Evolution of web server architecture
In the beginning we had multi process architecture. Every request was processed by a different process. The processes could be long-lived (pooled) and reused across multiple requests. However at any given point of time one request would map to a single process. The idea was simple and enabled multiple cores to be utilized on a single machine without changing the code much. The benefits were requests were isolated so that if processing a single request caused a crash it did not affect the entire server. Each process had its own memory and if you needed to share then one could use shared memory but it had to be explicit.
Then came the multithreaded version of the web server. Instead of each request mapping to a process with its own memory space it would be mapped to a single thread and all the threads would share the memory space by default. If access needed to be restricted than it would require the method or function which would be accessed by multiple threads to setup monitors to avoid race conditions if need be. If you wanted data which was local to the thread you used stack and/or thread-local data explicitly to avoid sharing. Since we no longer had isolation and the processing of a single request could lead to shutting down the web server we needed multiple instances of the web server to ensure availability remained high. An orthogonal direction to manage sharing of data was using actors which was essentially a run-time for every object instance which would look at a queue of incoming requests and process them as opposed to using a function call to invoke object instance methods directly which could cause race conditions to appear on the caller of the object method. Maybe at some level this can be considered true multi-threaded encapsulation. Debugging issues in this model is made more complex by the high degree of sharing.

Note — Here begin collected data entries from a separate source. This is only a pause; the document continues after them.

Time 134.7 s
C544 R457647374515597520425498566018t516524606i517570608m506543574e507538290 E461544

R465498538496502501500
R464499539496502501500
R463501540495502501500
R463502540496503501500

The next phase is the rise of the event-driven reactive servers like netty, node.js, nginx. Each thread runs a full web-server inside of it (listening on sockets, running business logic) and essentially fully taking up a core on the machine. In this model everything is shared including the thread. Each thread does not process an entire request from beginning to end but works on those parts of the request processing which consume CPU and keeps switching between different requests to ensure core is kept busy even though requests might need to make blocking calls to downstream services. The state machine regarding what needs to be done with each request needs to be kept in memory for each request since the call stack can't be used for this. We have even less isolation in this model and debugging gets progressively harder.
Similar thing is playing out in the cloud architecture. We started with virtual machines which were thought to be too heavyweight what with their own dedicated OSes and very high isolation and security. Since this was too heavyweight for a lot of use cases we moved to containers where only the user side of the kernel is running in an isolated manner in the container everything else is shared. Now code/processes owned by different entities could be running on the same operating system (shared socket buffers, disk buffers etc..) as one another for lesser isolation but more efficient use of resources. However, in this architecture as well containers could be sitting idle without any requests to process so we moved to lambda architecture where the container is spawned only when there is a request associated with it (event-driven model).

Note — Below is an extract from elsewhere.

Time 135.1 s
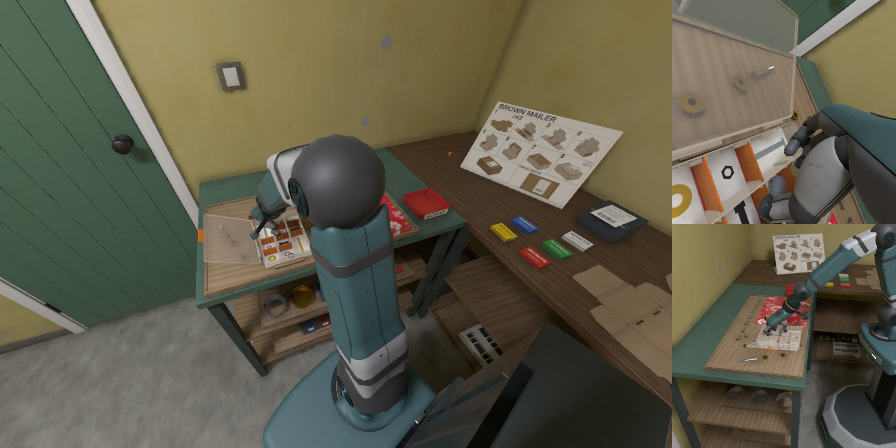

If we consider that increased sharing as a way to achieve higher efficiencies and reduce costs (at the expense of increased complexity and developer overhead) is a long-term trend then it would follow that the next architecture would allow for sharing of containers/processing logic (build out services where requests from multiple different entities (users or companies as the case maybe) share the same container instance at the same time). This would mean that instead of users/companies sharing static read-only container images which is deployed separately by each of them each container would expose a service by default which could be invoked by anyone safely leading to fewer wasted resources. Scaling and isolation of the storage attached to the consumer will need to be tackled by a robust framework similar to container technology.
Curious to see what the next computing model would look like which could improve efficiency and achieve more with lesser amount of resources.